2) 啟動Producer向Kafka集群發送消息
  輸出：
message send to partition 0, offset: 35 message send to partition 1, offset: 33 message send to partition 0, offset: 36 message send to partition 1, offset: 34 message send to partition 1, offset: 35 message send to partition 0, offset: 37 message send to partition 0, offset: 38 message send to partition 1, offset: 36 message send to partition 1, offset: 37 
3) 登錄SSH將broker0，也就是partition 1的leader kill掉
 
  再次查看Topic狀態：
Topic:test PartitionCount:2 ReplicationFactor:2 Configs:   Topic: test Partition: 0 Leader: 1 Replicas: 1,0 Isr: 1   Topic: test Partition: 1 Leader: 1 Replicas: 0,1 Isr: 1  可以看到，當前parition0和parition1的leader都是broker1了
 
  此時再去看Producer的輸出：
[kafka-producer-network-thread | producer-1] DEBUG org.apache.kafka.common.network.Selector - Connection with /10.0.0.100 disconnected java.net.ConnectException: Connection refused: no further information     at sun.nio.ch.SocketChannelImpl.checkConnect(Native Method)     at sun.nio.ch.SocketChannelImpl.finishConnect(SocketChannelImpl.java:739)     at org.apache.kafka.common.network.PlaintextTransportLayer.finishConnect(PlaintextTransportLayer.java:54)     at org.apache.kafka.common.network.KafkaChannel.finishConnect(KafkaChannel.java:72)     at org.apache.kafka.common.network.Selector.poll(Selector.java:274)     at org.apache.kafka.clients.NetworkClient.poll(NetworkClient.java:256)     at org.apache.kafka.clients.producer.internals.Sender.run(Sender.java:216)     at org.apache.kafka.clients.producer.internals.Sender.run(Sender.java:128)     at java.lang.Thread.run(Thread.java:745)[kafka-producer-network-thread | producer-1] DEBUG org.apache.kafka.clients.Metadata - Updated cluster metadata version 7 to Cluster(nodes = [Node(1, 10.0.0.101, 9092)], partitions = [Partition(topic = test, partition = 1, leader = 1, replicas = [1,], isr = [1,], Partition(topic = test, partition = 0, leader = 1, replicas = [1,], isr = [1,]]) 

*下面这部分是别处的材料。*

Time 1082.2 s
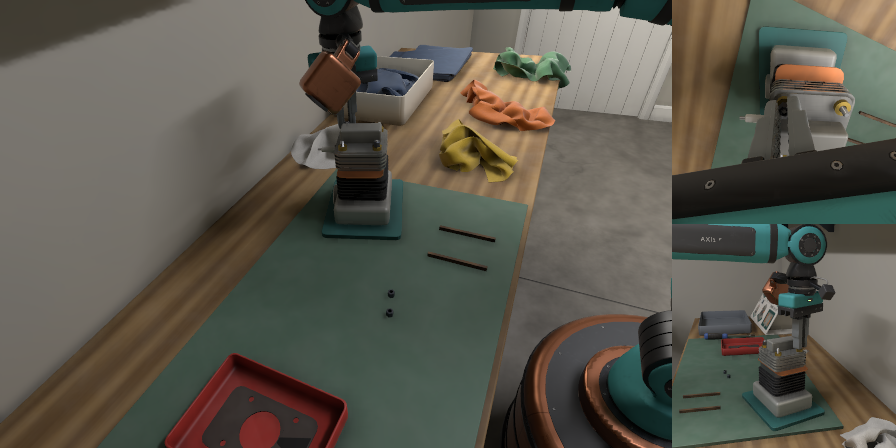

  能看到Producer端的DEBUG日志顯示與broker0的鏈接斷開了，此時Kafka立刻開始更新集群metadata，更新后的metadata表示broker1現在是兩個partition的leader，Producer進程很快就恢復繼續運行，沒有漏發任何消息，能夠看出Kafka集群的故障切換機制還是很厲害的
 
4) 我們再把broker0啟動起來
bin/kafka-server-start.sh -daemon config/server.properties   然后再次檢查Topic狀態：
Topic:test PartitionCount:2 ReplicationFactor:2 Configs:    Topic: test Partition: 0 Leader: 1 Replicas: 1,0 Isr: 1,0    Topic: test Partition: 1 Leader: 1 Replicas: 0,1 Isr: 1,0  我們看到，broker0啟動起來了，并且已經是in-sync狀態（注意Isr從1變成了1,0），但此時兩個partition的leader還都是 broker1，也就是說當前broker1會承載所有的發送和拉取請求。這顯然是不行的，我們要讓集群恢復到負載均衡的狀態。

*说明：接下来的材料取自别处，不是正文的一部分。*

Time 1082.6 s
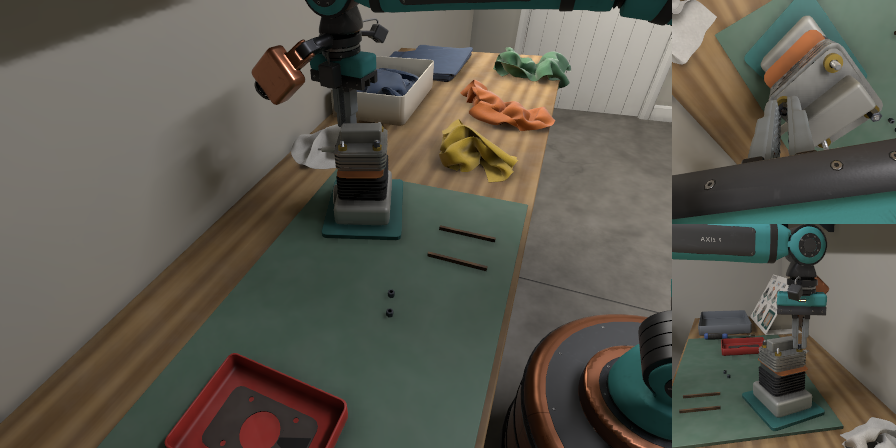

  這時候，需要使用Kafka的選舉工具觸發一次選舉：
bin/kafka-preferred-replica-election.sh --zookeeper 10.0.0.100:2181,10.0.0.101:2181,10.0.0.102:2181  選舉完成后，再次查看Topic狀態：
Topic:test PartitionCount:2 ReplicationFactor:2 Configs:    Topic: test Partition: 0 Leader: 1 Replicas: 1,0 Isr: 1,0    Topic: test Partition: 1 Leader: 0 Replicas: 0,1 Isr: 1,0  可以看到，集群重新回到了broker0掛掉之前的狀態
  但此時，Producer端產生了異常：
org.apache.kafka.common.errors.NotLeaderForPartitionException: This server is not the leader for that topic-partition.  原因是Producer端在嘗試向broker1的parition0發送消息時，partition0的leader已經切換成了broker0，所以消息發送失敗。
  此時用Consumer去消費消息，會發現消息的編號不連續了，確實漏發了一條消息。這是因為我們在構造Producer時設定了retries=0，所以在發送失敗時Producer端不會嘗試重發。

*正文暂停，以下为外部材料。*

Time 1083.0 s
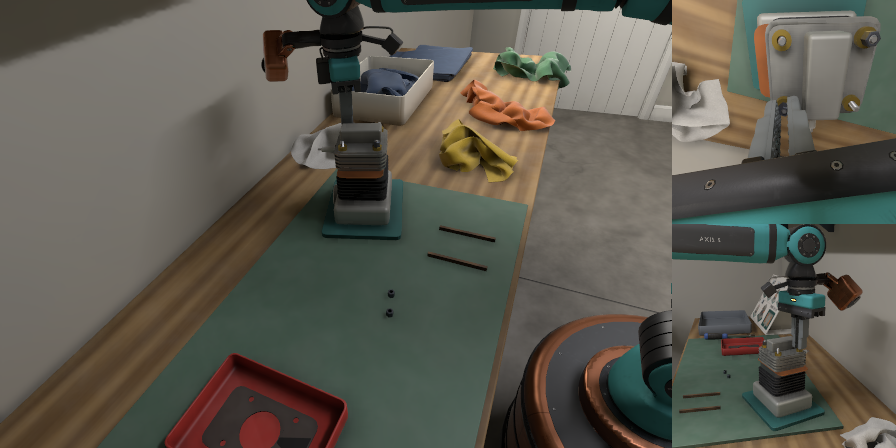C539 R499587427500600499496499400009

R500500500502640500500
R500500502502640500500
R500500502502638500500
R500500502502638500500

  將retries改為3后再次嘗試，會發現leader切換時再次發生了同樣的問題，但Producer的重發機制起了作用，消息重發成功，啟動Consumer端檢查也證實了所有消息都發送成功了。
 
每 次集群單點發生故障恢復后，都需要進行重新選舉才能徹底恢復集群的leader分配，如果嫌每次這樣做很麻煩，可以在broker的配置文件（即 server.properties）中配置auto.leader.rebalance.enable=true，這樣broker在啟動后就會自動進 行重新選舉 
 
至此，我們通過測試證實了集群出現單點故障和恢復的過程中，Producer端能夠保持正確運轉。接下來我們看一下Consumer端的表現：
 
5) 同時啟動Producer進程和Consumer進程
  此時Producer一邊在生產消息，Consumer一邊在消費消息
 
6) 把broker0干掉，觀察Consumer端的輸出：
能看到，在broker0掛掉后，consumer也端產生了一系列INFO和WARN輸出，但同Producer端一樣，若干秒后自動恢復，消息仍然是連續的，并未出現斷點。
 
7) 再次把broker0啟動，并觸發重新選舉，然后觀察輸出：
fetched from partition 0, offset: 418, message: this is message48 fetched from partition 0, offset: 419, message: this is message49 [main] INFO org.apache.kafka.clients.consumer.internals.ConsumerCoordinator - Offset commit for group 1 failed due to NOT_COORDINATOR_FOR_GROUP, will find new coordinator and retry [main] INFO org.apache.kafka.clients.consumer.internals.AbstractCoordinator - Marking the coordinator 2147483646 dead. [main] WARN org.apache.kafka.clients.consumer.internals.ConsumerCoordinator - Auto offset commit failed: This is not the correct coordinator for this group. fetched from partition 1, offset: 392, message: this is message50 fetched from partition 0, offset: 420, message: this is message51  能看到，重選舉后Consumer端也輸出了一些日志，意思是在提交offset時發現當前的調度器已經失效了，但很快就重新獲取了新的有效調度器，恢復 了offset的自動提交，驗證已提交offset的值也證明了offset提交并未因leader切換而發生錯誤。
 
  如上，我們也通過測試證實了Kafka集群出現單點故障時，Consumer端的功能正確性。